Durante décadas vivió en una espiral de ocupación constante -dentro de la que volvió a actuar, produjo, compuso, cantó y tocó- en la que se entremezcla la pasión, la devoción y la obligación rozando la adicción al trabajo. Es más, en ocasiones leyéndole tuve la sensación de que se ha juzgado con severidad en multitud de ocasiones y que se exigió a sí mismo el 200%, lo que le ocasionó no pocos problemas con sus (ex) esposas y el poder cuadrar su abarrotada agenda con las estancias/visitas de sus hijos quienes vivieron en diferentes países y continentes durante bastantes años. Pero hubo un punto de inflexión en su vida cuando teniendo algo más de cuarenta años conoció a una mujer bastante más joven que él en Suiza y se enamoró. Sopesó durante mucho tiempo lo que esto podía suponerle a nivel personal (estaba casado con su segunda mujer con quien tenía una hija) y profesional porque llevaba tiempo pensando en abandonar el estilo de vida de las grandes giras mundiales con Genesis y también el grupo. No es difícil imaginar la lluvia de críticas de aquella época. Hubo un gran escándalo en diferentes sectores por todo ello pero al fin pudo alcanzar la paz en un nuevo país con su nueva mujer. «Libertad», dice.
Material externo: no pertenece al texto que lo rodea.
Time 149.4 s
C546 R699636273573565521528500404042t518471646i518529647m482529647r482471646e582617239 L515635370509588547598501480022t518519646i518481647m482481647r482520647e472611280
Lo que sucede es que a estas alturas de su historia, el lector ya conoce un poco a este músico y sabe que libertad no es sinónimo de ociosidad, ya que creó una big band de jazz donde pudo colaborar con Tony Bennett (permítanme un inciso: por si no le conocen, les recomiendo sus sublimes discosDuets I y Duets II) y descubrió que tras décadas en el rock, las relaciones en este nuevo mundo musical eran un tanto más complicadas. Por si esto fuera poco, le surgió la oportunidad de trabajar con Disney primero en la banda sonora de la mencionada Tarzán -con su posterior musical en Broadway también compuesto por él- y más tarde en Hermano oso (2003), realizando ambos proyectos entre Suiza y Estados Unidos.
¿Se imaginan estar trabajando prácticamente sin descanso durante más de tres décadas a caballo entre varios continentes mientras desarrolla su carrera con su grupo y su carrera individual, con sus consiguientes giras además de compaginarlo con colaboraciones de diversa índole? Debe ser emocionante a la par que muy exigente y es precisamente ese ritmo el que le llevó a su cuerpo a decir basta. Creo que como músicos una de las peores cosas que nos pueden suceder es perder la audición -una de las muchas razones por las que admiro a Ludwig van Beethoven es que compuso su Novena sinfonía estando completamente sordo- y a él le sucedió perder de pronto la audición de uno de sus oídos, al igual que la sensibilidad en uno de sus brazos, cuya consecuencia fue que no pueda volver a tocar la batería. Estamos hablando de alguien que ante todo profesionalmente se considera batería. Esta es sin duda la parte más humana de todo su relato porque se desnuda aún más delante de millones de lectores -lo que no tiene que ser nada fácil- para mostrarnos a un hombre que de repente se encuentra con los huesos debilitados, diversas operaciones, con sus hijos muy lejos y un grandísimo problema con el alcoholismo que a punto estuvo de costarle la vida. Porque cuenta cómo fue su cruda realidad sin adornos y entiendo que no haya querido obviar ni un solo nombre de todas las personas que tanto le ayudaron durante aquellos años.
Este extenso texto es como tener una conversación mientras te tomas un café -bien cargado- con un amigo de toda la vida, solo que dicho «amigo» en este caso es Phil Collins. Tal es su proximidad y en realidad es ahí donde reside su éxito como transmisor de su mensaje. Saboreando este gran café pasé de estar muy interesada en cómo fue construyendo su faceta profesional a cómo consiguió mantener varias carreras a la vez -y por qué no admitirlo, con algún pasaje con demasiados nombres y otros en los que me hizo reír- para acabar quedándome con esa humanidad que desarrolló todavía más en la última parte de su relato.